A `50 kg` motor rests on four cylindrical rubber blocks. Each block has a height of `4 cm` and a cross-sectional area of `16 cm^(2)`. The shear modulus of rubber is `2 xx 10^(6) N//m^(2)`. A sideways force of `500 N` is applied to the motor. The distance that the motor moves sideways is

To solve the problem, we need to calculate the sideways displacement of the motor when a force is applied to it.
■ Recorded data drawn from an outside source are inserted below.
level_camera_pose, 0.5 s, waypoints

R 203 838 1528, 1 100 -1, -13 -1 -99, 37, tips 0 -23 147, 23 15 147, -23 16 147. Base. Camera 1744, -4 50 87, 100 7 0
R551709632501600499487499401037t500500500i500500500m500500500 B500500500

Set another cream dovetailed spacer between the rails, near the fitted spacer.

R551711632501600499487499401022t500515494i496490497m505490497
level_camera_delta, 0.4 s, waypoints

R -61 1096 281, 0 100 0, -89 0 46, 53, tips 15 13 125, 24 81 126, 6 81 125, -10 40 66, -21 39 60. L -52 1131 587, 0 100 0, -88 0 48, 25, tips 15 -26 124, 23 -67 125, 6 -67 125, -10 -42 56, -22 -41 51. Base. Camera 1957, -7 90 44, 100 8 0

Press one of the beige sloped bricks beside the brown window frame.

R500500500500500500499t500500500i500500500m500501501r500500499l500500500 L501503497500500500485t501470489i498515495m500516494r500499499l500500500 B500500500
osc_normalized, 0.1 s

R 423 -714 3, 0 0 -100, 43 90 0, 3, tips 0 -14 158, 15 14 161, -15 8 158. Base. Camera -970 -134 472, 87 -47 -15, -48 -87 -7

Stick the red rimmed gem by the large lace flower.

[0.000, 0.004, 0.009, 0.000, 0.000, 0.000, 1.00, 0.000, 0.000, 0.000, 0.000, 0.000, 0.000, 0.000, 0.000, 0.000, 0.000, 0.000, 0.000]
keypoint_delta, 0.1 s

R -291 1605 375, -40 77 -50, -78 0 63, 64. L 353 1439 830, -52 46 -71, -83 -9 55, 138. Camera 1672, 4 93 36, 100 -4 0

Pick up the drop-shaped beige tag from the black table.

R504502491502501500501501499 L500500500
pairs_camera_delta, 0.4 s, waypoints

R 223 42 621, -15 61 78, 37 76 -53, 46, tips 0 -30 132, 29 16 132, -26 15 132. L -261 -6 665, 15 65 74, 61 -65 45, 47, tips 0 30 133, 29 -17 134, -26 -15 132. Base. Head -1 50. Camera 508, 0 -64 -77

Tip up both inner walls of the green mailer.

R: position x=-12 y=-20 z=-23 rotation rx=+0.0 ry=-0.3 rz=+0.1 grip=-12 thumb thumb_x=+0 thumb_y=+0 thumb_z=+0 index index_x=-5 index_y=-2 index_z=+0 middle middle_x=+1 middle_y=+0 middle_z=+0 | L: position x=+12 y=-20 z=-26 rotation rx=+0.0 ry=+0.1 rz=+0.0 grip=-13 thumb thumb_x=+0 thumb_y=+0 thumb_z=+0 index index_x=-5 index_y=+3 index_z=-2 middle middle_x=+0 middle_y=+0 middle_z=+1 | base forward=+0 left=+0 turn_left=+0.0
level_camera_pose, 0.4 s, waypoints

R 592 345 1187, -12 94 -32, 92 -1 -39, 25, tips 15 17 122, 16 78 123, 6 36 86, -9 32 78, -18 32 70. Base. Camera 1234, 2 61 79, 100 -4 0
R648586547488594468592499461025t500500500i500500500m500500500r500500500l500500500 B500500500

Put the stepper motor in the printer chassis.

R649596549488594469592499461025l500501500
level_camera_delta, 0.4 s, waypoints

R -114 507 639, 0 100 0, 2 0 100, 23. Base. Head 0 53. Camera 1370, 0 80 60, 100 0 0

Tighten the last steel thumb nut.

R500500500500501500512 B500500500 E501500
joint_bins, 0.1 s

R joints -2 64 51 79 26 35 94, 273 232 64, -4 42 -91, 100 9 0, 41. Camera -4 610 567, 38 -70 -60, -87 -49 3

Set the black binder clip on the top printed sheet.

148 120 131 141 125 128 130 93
We will use the relationship between shear stress, shear strain, and the shear modulus. ### Step-by-Step Solution: 1. **Identify the Given Values:** - Mass of the motor (m) = 50 kg - Height of each rubber block (h) = 4 cm = 0.04 m (convert to meters) - Cross-sectional area of each block (A) = 16 cm² = 16 × 10⁻⁴ m² (convert to square meters) - Shear modulus of rubber (η) = 2 × 10⁶ N/m² - Applied sideways force (F) = 500 N 2. **Calculate the Total Cross-Sectional Area:** Since there are 4 blocks, the total cross-sectional area (A_total) is: \[ A_{total} = 4 \times A = 4 \times 16 \times 10^{-4} \, \text{m}^2 = 64 \times 10^{-4} \, \text{m}^2 = 6.4 \times 10^{-3} \, \text{m}^2 \] 3. **Calculate the Shear Stress (τ):** Shear stress is given by the formula: \[ \tau = \frac{F}{A_{total}} \] Substituting the values: \[ \tau = \frac{500 \, \text{N}}{6.4 \times 10^{-3} \, \text{m}^2} = 78125 \, \text{N/m}^2 \] 4. **Relate Shear Stress to Shear Strain:** The relationship between shear stress and shear strain is given by: \[ \tau = \eta \cdot \frac{X}{h} \] Where: - \(X\) is the displacement (shear strain), - \(h\) is the height of the rubber block. 5. **Rearranging for X:** Rearranging the equation to solve for \(X\): \[ X = \frac{\tau \cdot h}{\eta} \] Substituting the values: \[ X = \frac{78125 \, \text{N/m}^2 \cdot 0.04 \, \text{m}}{2 \times 10^6 \, \text{N/m}^2} \] 6. **Calculating X:** \[ X = \frac{3125}{2000000} = 0.0015625 \, \text{m} = 0.15625 \, \text{cm} \] 7. **Final Result:** The distance that the motor moves sideways is approximately: \[ X \approx 0.156 \, \text{cm} \] ### Summary: The sideways displacement of the motor when a force of 500 N is applied is approximately **0.156 cm**.